Ian lasciò gorgogliare una risatina, prima di sorridere alle stelle. Era strano pensare che fece esattamente la stessa cosa, solo un paio di anni prima, nel mezzo del campo di un deposito di rottami, mentre sua madre scopava con un qualche giovane montanaro muscoloso, mentre Ian pensava alle conseguenze del suo disturbo. “Ti capita mai di guardare le stelle? Tipo, guardarle veramente?”
Mickey si accigliò, colpito dall’insolita domanda. Alzò lo sguardo al cielo, per poi rivolgerlo a Ian, poi scosse la testa con una risata sarcastica. “Nah, bello, perché cazzo dovrei, sono noiose come la merda.” Lo erano, fino a un certo punto, però– Mickey non guardava mai veramente le stelle per avere delle risposte, non allora, di solito guardava la canna di una pistola se aveva bisogno di risposte.
Ian si aspettava quella risposta, il suo sorriso era limpido anche attraverso la luce tenue della notte. “Dovresti” commentò, mettendosi la mano davanti al viso, lasciando che la brezza attraversasse delicatamente le sue dita.
Mickey se ne stava silenzioso, guardando il viso di Ian illuminarsi rivolto al cielo. Voleva stringere la sua mano, premere le sue dita contro le proprie, baciare le sue nocche, perché aveva realizzato perché Ian guardava le stelle, cercando di trovare risposte al tradimento che gli sembrava la vita gli avesse donato. “E perché mai?” chiese, generalmente interessato alla risposta di Ian.
“Oh, sai,” cominciò Ian, balbettando la sua spiegazione.

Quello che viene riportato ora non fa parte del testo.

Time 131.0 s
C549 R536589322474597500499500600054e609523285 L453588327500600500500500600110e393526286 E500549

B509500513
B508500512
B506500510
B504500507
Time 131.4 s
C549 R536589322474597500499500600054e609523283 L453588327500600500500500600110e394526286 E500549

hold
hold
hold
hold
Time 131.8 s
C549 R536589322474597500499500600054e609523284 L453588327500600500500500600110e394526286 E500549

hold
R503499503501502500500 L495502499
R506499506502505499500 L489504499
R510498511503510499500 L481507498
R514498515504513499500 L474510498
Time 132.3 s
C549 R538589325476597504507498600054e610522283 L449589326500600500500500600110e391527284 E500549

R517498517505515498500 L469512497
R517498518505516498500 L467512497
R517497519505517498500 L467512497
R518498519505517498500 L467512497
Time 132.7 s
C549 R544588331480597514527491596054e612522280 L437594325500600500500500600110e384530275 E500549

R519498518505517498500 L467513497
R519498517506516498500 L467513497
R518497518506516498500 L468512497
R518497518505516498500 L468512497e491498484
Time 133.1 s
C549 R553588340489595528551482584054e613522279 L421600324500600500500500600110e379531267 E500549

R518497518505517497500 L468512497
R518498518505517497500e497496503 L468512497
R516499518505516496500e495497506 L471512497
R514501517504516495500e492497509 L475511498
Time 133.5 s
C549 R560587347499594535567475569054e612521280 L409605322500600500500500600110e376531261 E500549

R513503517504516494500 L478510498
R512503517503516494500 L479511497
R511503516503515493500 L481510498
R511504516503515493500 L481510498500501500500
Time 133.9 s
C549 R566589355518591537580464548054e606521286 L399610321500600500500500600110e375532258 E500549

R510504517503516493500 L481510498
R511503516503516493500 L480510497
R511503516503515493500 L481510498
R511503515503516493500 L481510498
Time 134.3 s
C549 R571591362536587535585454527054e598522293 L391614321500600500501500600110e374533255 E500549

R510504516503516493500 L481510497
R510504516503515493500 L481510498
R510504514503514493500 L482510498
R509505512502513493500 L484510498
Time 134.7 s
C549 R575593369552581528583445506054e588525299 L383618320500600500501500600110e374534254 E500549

Era pronto a tirar fuori una risposta da intellettuale su come le stelle fossero lontane anni luce, già morte ma comunque splendenti, ma non se ne preoccupò. Andò semplicemente per l’ovvio. La verità. “Chi non lo farebbe? Sono bellissime.”
Mickey diede un colpetto con il gomito alla sua gamba, contro quella di Ian, trangugiando il resto del vino. “E tu sei fottutamente stupido, lo sai questo?”
“Sono contento” disse d’impulso, le sue parole più ansiose adesso. Mickey si girò di nuovo sul fianco, alzando un sopracciglio, siccome non riusciva a capire di cosa Ian stesse parlando. “Di cosa? Di essere uno stupido?” rise tra sé e sé, gettando la bottiglia dietro di loro, vicino un albero lì vicino.
Ian guardò serrando la mandibola come la bottiglia finì tra i rami, interrompendo la sua caduta. “Mick.” lo avvertì, ricevendo la conosciuta occhiataccia alla Mickey, della quale non avrebbe mai voluto sbarazzarsi. Ian fece scorrere una mano tra i capelli, beandosi del continuo brusio attraverso il suo corpo. “No, sono contento che abbia funzionato, alla fine.”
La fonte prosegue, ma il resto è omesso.